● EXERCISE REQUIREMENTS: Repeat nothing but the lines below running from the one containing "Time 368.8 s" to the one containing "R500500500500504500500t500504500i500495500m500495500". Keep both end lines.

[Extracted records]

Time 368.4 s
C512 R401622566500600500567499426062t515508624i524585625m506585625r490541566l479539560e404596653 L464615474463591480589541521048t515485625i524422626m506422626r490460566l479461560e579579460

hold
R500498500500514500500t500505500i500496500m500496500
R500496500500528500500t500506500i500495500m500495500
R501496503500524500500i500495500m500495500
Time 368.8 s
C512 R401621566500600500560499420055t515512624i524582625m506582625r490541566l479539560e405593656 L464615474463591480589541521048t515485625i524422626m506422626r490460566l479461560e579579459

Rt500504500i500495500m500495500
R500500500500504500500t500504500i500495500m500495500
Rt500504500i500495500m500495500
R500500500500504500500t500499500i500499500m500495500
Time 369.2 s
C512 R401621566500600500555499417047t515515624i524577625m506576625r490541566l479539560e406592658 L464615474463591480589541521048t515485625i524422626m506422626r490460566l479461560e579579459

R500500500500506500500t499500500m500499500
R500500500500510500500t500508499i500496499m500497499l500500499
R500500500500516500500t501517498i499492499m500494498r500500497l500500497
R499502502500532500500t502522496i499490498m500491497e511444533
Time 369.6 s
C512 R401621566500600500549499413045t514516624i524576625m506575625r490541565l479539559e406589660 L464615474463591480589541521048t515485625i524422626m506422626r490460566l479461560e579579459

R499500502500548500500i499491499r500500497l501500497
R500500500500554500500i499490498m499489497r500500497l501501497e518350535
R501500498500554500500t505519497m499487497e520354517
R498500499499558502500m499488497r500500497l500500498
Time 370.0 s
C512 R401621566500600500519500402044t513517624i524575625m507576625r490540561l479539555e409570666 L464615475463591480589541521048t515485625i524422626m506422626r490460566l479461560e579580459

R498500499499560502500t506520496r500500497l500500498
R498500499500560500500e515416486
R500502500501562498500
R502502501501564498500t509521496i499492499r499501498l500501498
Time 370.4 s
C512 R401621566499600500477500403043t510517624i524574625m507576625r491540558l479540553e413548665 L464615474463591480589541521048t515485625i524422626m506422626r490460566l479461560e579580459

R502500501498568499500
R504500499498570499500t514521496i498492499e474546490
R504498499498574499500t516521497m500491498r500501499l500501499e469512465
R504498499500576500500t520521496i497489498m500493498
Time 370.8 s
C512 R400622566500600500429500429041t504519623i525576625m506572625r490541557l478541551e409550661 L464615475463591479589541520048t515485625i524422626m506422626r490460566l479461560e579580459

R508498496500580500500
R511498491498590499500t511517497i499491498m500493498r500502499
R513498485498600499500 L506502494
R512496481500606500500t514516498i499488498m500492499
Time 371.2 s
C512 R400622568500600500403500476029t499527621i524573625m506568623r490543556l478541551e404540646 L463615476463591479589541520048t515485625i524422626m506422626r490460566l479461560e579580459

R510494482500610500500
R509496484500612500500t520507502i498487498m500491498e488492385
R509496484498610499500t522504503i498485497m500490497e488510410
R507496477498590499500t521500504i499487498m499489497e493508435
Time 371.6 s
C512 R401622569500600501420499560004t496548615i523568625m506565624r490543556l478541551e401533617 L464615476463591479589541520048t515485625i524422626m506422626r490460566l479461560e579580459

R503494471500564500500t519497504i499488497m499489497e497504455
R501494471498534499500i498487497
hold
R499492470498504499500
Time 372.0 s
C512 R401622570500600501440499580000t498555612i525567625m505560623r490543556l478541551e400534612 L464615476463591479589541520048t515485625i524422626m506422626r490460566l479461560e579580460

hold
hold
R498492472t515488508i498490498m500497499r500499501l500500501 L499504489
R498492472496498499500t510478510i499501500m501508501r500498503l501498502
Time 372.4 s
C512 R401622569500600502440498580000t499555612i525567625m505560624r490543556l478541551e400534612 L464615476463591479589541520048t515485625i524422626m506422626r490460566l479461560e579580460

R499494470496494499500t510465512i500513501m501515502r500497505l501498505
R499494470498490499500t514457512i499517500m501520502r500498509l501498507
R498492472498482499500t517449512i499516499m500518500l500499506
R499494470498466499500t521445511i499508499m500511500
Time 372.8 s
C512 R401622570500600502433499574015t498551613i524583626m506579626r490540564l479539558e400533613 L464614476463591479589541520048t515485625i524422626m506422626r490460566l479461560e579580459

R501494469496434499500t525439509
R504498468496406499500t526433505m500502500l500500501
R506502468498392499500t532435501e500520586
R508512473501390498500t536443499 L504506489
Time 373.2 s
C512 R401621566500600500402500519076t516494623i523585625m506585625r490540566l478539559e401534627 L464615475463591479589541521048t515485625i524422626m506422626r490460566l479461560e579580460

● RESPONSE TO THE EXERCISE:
Time 368.8 s
C512 R401621566500600500560499420055t515512624i524582625m506582625r490541566l479539560e405593656 L464615474463591480589541521048t515485625i524422626m506422626r490460566l479461560e579579459

Rt500504500i500495500m500495500
R500500500500504500500t500504500i500495500m500495500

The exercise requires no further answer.